PURPOSE: The present study tested MSC differentiation towards a chondrogenic phenotype, stimulatory effects exerted by MSCs upon NPCs, and cell fusion after co-culture.
STUDY DESIGN/ SETTING: In-vitro study of adult human cells to study the interaction between NPC and MSC after co-culture.
PATIENT SAMPLE: Human NPC were isolated from femele patients undergoing disc surgery, and human MSC were isolated from male patients undergoing hip surgery.
OUTCOME MEASURES: Fluorescence activated cell sorting (FACS), real-time RT-PCR, and fluorescence in situ hybridization (FISH).
METHODS: NPCs and MSCs were labeled by transduction with Ad/GFP (Green Fluorescent Protein) and Ad/RFP (Red Fluorescent Protein), respectively, and co-cultured at 50:50 ratio in alginate beads and pellets. Alginate beads were dissolved after 1 day (control) and 14 days of co-culture. Cells were then sorted by FACS, mRNA extracted separately from NPCs and MSCs, and collagen-II expression assessed by real-time RT-PCR. Pellets were fixed after 2 weeks of co-culture and FISH was performed visualizing X and Y chromosomes.
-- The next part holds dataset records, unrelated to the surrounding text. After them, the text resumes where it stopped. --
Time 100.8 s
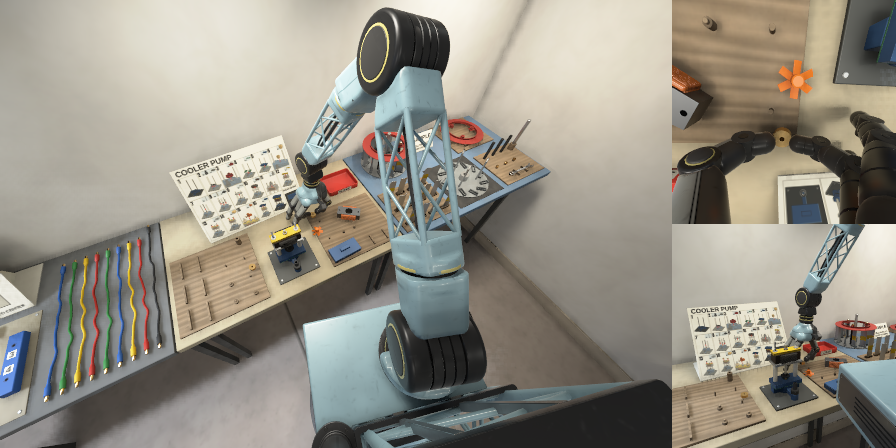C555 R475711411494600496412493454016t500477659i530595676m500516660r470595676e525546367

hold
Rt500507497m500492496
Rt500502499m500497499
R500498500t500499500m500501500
RESULTS: The gene expression of collagen-II was increased in both hNPC (4 fold) and hMSC (10.5 fold) after two weeks of co-culture compared with the control. FACS analysis after 14 days of co-culture, showed that 0.5% of cells were double fluorescent for GFP and RFP. However, both male and female cells were independently identified by FISH.
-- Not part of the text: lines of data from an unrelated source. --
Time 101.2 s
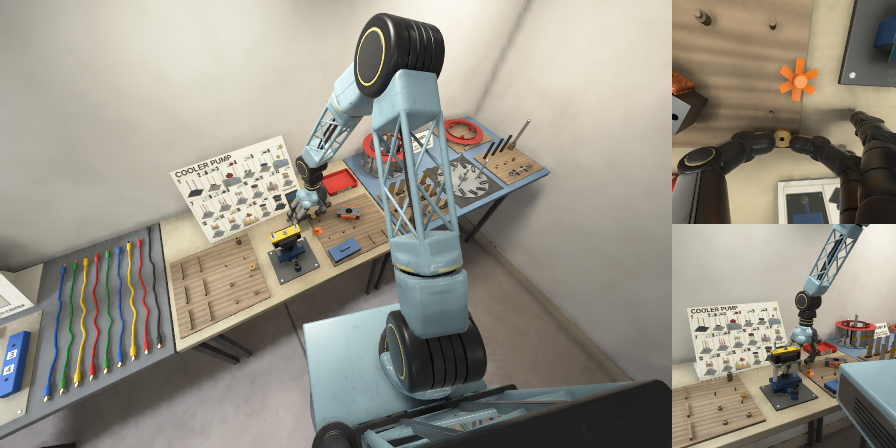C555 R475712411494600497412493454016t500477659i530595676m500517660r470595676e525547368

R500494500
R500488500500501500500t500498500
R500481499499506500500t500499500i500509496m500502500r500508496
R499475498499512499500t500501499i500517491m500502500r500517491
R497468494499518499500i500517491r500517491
FISH using the Chromosome enumerator probe (CEP) X and Y.
Male MSC and female NPC were identified independently in co-culture.
CONCLUSIONS: The results of this study demonstrate that the interaction between MSC and NPC may derive from a combination of MSC differentiation towards a more chondrogenic phenotype as well as stimulatory paracrine effects exerted by MSCs upon NPCs. The presence of few two-color positive cells by FACS, without any qualitative observation of cells with tetraploid DNA by FISH, leads us to consider cell fusion a rare phenomenon. The ongoing study of mRNA expression of other gene will further clarify the interaction between MSC and NPC. This study further clarifies the mechanism of the interaction between MSCs and NPCs, and improves the understanding of the potential
of MSCs to alter the course of intervertebral disc degeneration.